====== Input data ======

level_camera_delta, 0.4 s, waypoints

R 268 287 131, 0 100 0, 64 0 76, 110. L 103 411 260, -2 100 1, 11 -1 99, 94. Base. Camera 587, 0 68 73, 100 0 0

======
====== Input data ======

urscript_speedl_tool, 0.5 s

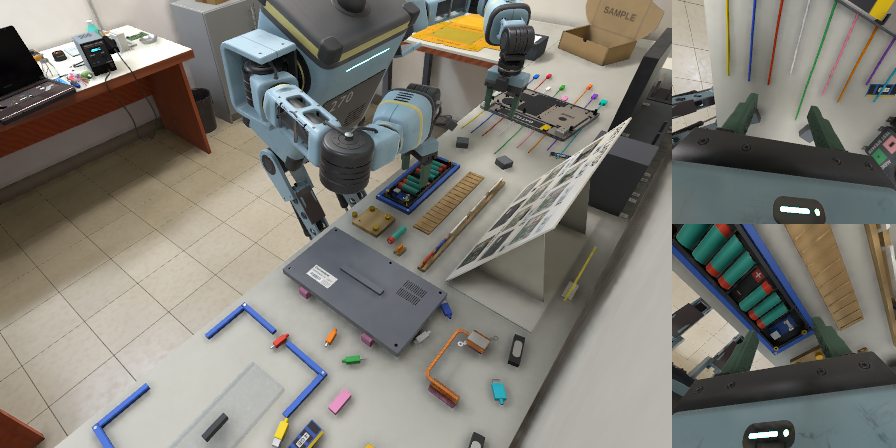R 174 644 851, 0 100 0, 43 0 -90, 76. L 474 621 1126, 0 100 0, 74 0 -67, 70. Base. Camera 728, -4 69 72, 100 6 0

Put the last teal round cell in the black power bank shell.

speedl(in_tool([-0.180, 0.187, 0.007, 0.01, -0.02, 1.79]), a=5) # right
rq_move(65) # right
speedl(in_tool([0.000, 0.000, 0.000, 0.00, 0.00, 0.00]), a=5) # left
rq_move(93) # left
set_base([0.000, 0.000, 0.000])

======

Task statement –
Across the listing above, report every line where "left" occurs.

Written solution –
speedl(in_tool([0.000, 0.000, 0.000, 0.00, 0.00, 0.00]), a=5) # left
rq_move(93) # left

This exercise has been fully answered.